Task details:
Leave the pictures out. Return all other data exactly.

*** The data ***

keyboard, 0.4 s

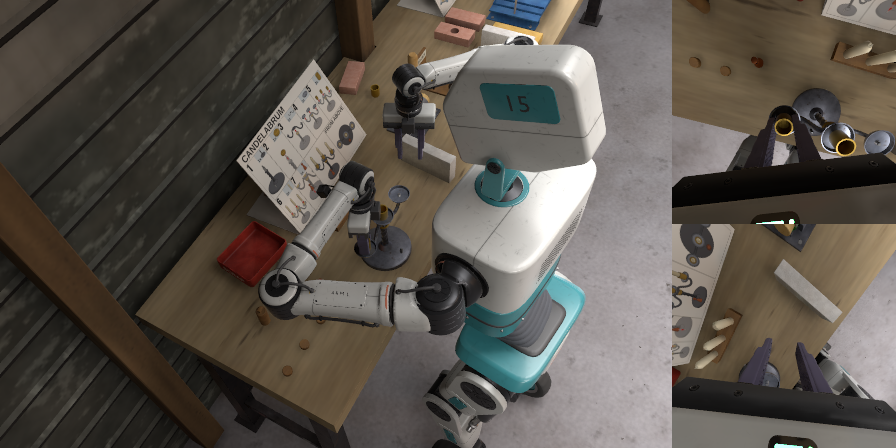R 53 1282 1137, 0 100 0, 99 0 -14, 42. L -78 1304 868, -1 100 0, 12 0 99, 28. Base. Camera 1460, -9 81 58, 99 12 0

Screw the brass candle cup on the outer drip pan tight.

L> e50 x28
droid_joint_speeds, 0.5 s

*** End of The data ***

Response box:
keyboard, 0.4 s

R 53 1282 1137, 0 100 0, 99 0 -14, 42. L -78 1304 868, -1 100 0, 12 0 99, 28. Base. Camera 1460, -9 81 58, 99 12 0

Screw the brass candle cup on the outer drip pan tight.

L> e50 x28
droid_joint_speeds, 0.5 s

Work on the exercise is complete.